Research and
Technology Development
The islands must achieve sustainable lifestyles by improving resource management and becoming accustomed to renewable energy sources (RES).
Culatra is actively increasing the penetration of renewable energy, to be the first Portuguese territory 100% sustainable by 2030.
In this context, the Culatra Renewable Energy Community (REC) plays a key role, and in January 2023 it was classified by the Energy Services Regulatory Authority as one of four pilot projects nationwide. This means that during its first year of operation, 25 facilities will test new technologies and innovative energy sharing and energy efficiency solutions, in partnership with E-REDES, the distribution system operator (DSO).
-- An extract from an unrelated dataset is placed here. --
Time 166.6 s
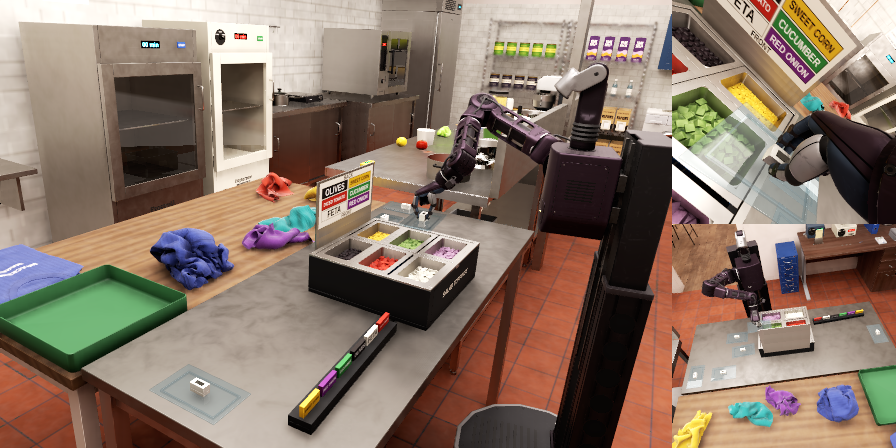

The objectives of the Renewable Energy Community Pilot Project on Culatra Island involve:
Posteriori definition of energy sharing schemes based on dynamic coefficients and priority (hierarchy) criteria
Define and test economic models that allow community involvement in financing new renewable energy production units and the respective distribution of generated electricity
Define methods for the involvement of REC members in the coordinated management of consumption in order to maximize the levels of self-consumption energy and the island's self-sufficiency
Define automatic control methods for consumption equipment, which, through IP communication, IoT sensors and AI algorithms, allow consumption to be adjusted depending on generation
Culatra REC, in partnership with UAlg, is developing the REC Smart Monitoring and Control Platform (SMCP). This platform aims to optimize the use of generated energy and test new consumption management methods, such as integrating Individual Energy Management Systems (IEMS) in each one of the 25 pilots’ installations and a Web User Application (WUA) for monitoring. These three elements are described below.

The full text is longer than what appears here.